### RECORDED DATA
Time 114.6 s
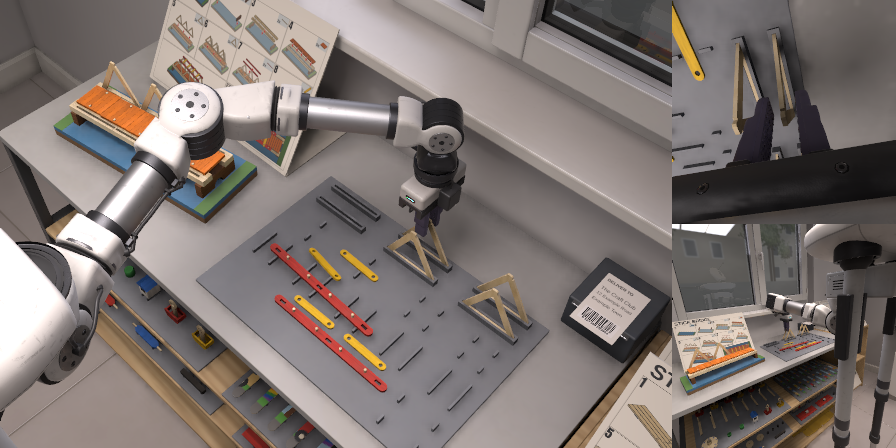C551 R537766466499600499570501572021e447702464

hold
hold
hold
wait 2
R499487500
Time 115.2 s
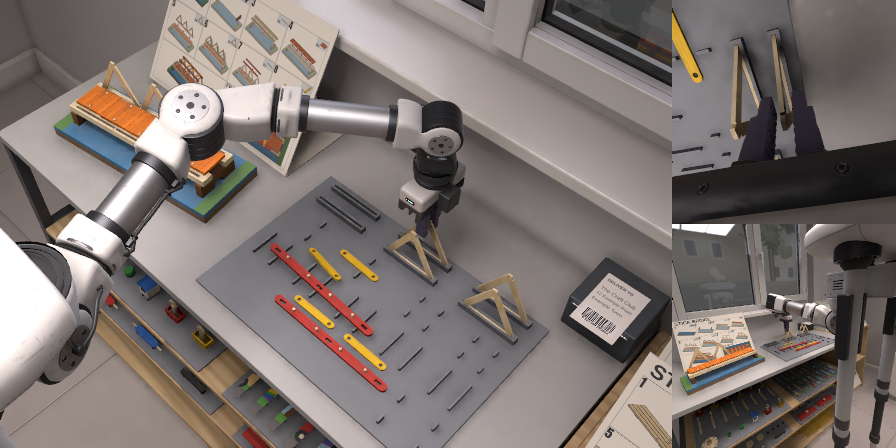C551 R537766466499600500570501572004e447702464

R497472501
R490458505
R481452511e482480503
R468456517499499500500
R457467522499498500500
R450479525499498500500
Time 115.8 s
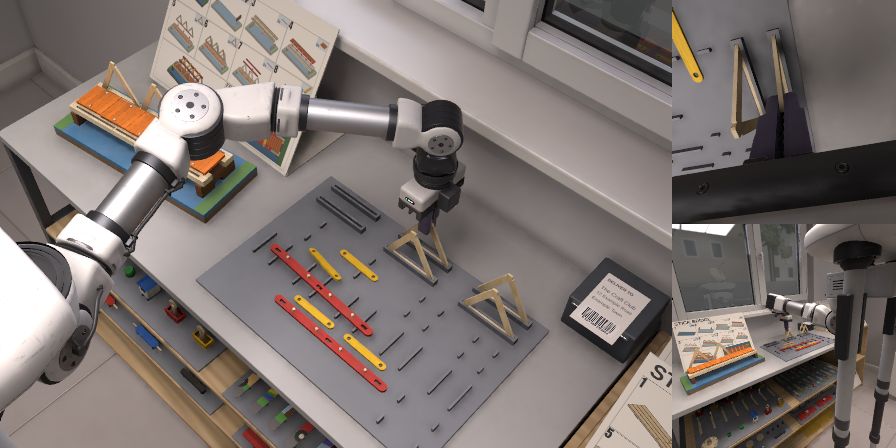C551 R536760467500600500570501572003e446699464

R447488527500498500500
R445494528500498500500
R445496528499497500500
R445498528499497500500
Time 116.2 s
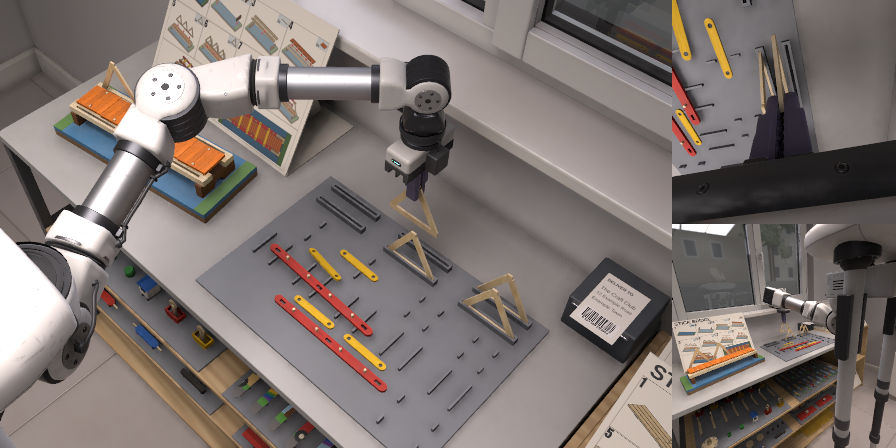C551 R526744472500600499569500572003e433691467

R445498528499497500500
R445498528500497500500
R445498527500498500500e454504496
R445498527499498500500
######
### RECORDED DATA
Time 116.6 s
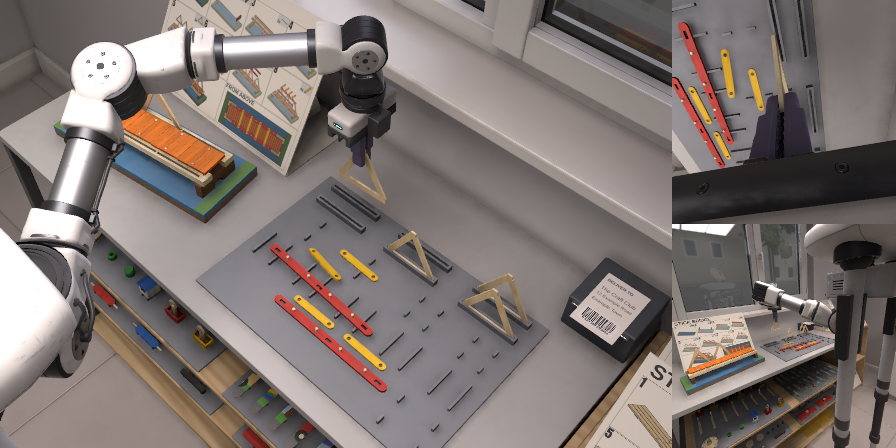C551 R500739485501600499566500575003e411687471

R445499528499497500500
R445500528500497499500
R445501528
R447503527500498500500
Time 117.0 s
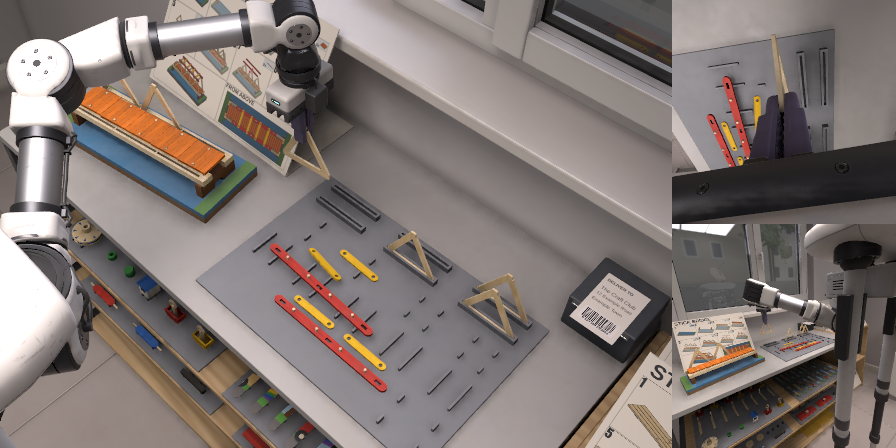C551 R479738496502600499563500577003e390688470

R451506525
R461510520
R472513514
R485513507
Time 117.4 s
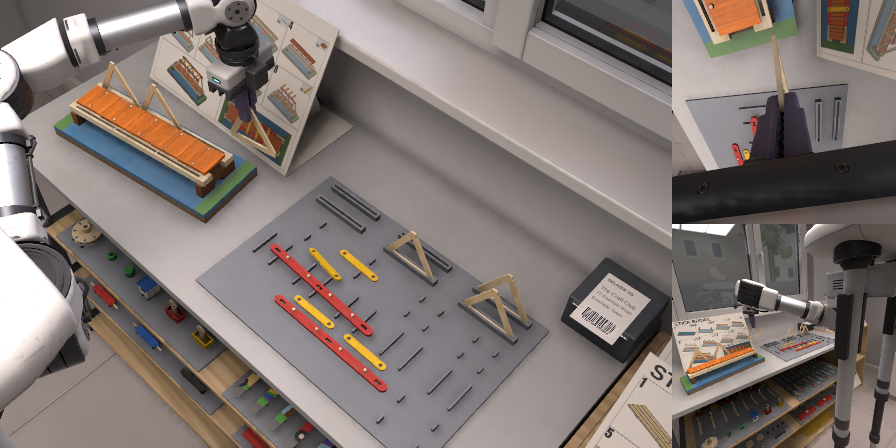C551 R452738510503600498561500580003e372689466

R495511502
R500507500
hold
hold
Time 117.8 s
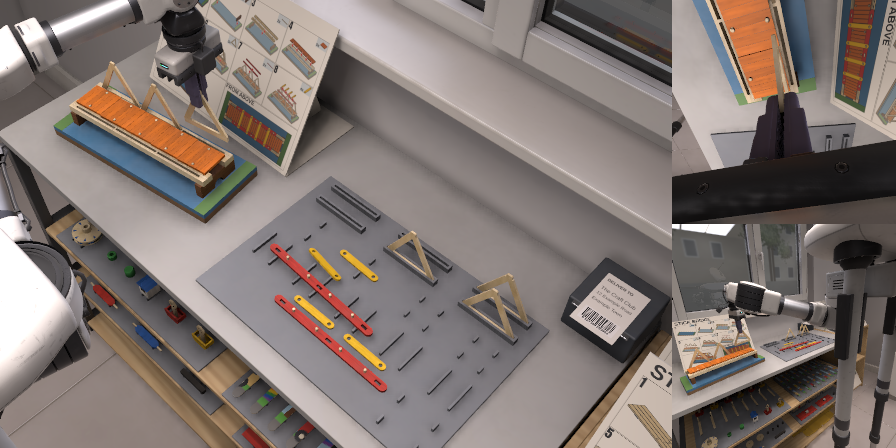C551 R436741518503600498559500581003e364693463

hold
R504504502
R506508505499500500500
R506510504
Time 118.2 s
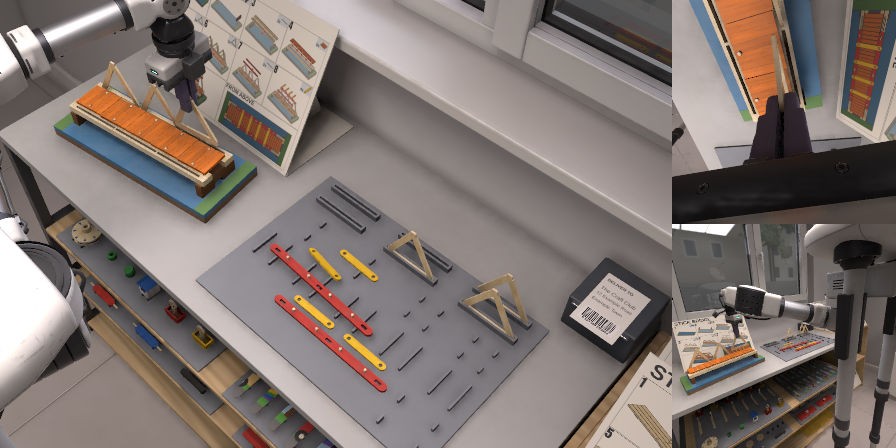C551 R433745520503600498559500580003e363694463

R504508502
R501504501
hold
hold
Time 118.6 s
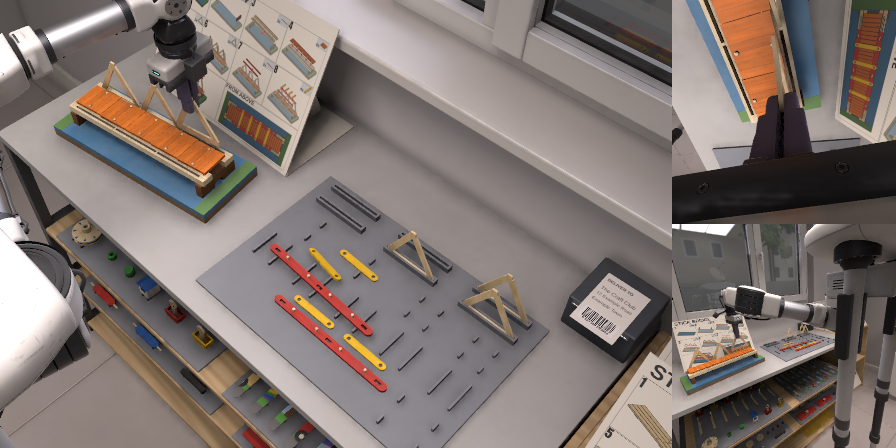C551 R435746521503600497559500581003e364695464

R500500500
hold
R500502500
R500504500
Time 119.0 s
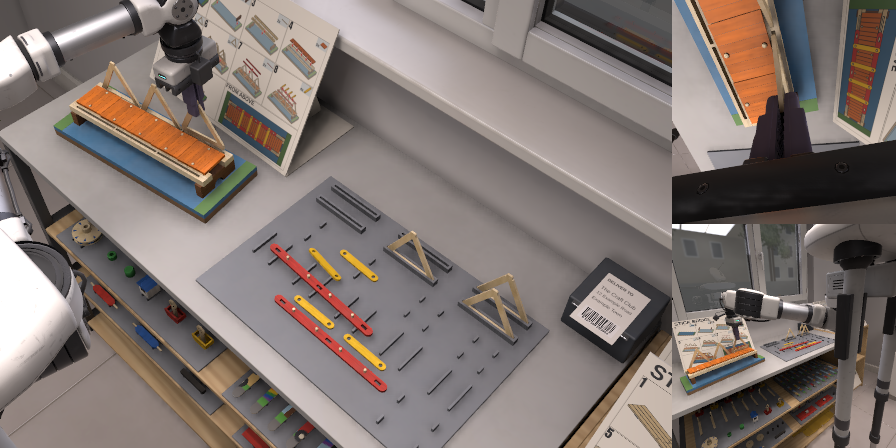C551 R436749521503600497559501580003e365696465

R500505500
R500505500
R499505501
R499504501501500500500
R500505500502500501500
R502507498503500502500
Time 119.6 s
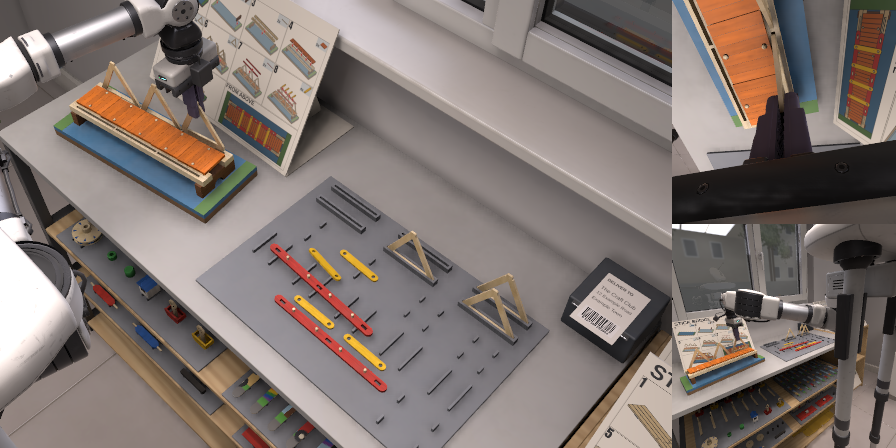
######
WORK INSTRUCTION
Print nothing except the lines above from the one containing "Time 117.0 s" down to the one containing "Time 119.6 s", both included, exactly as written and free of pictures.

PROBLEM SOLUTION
Time 117.0 s
C551 R479738496502600499563500577003e390688470

R451506525
R461510520
R472513514
R485513507
Time 117.4 s
C551 R452738510503600498561500580003e372689466

R495511502
R500507500
hold
hold
Time 117.8 s
C551 R436741518503600498559500581003e364693463

hold
R504504502
R506508505499500500500
R506510504
Time 118.2 s
C551 R433745520503600498559500580003e363694463

R504508502
R501504501
hold
hold
Time 118.6 s
C551 R435746521503600497559500581003e364695464

R500500500
hold
R500502500
R500504500
Time 119.0 s
C551 R436749521503600497559501580003e365696465

R500505500
R500505500
R499505501
R499504501501500500500
R500505500502500501500
R502507498503500502500
Time 119.6 s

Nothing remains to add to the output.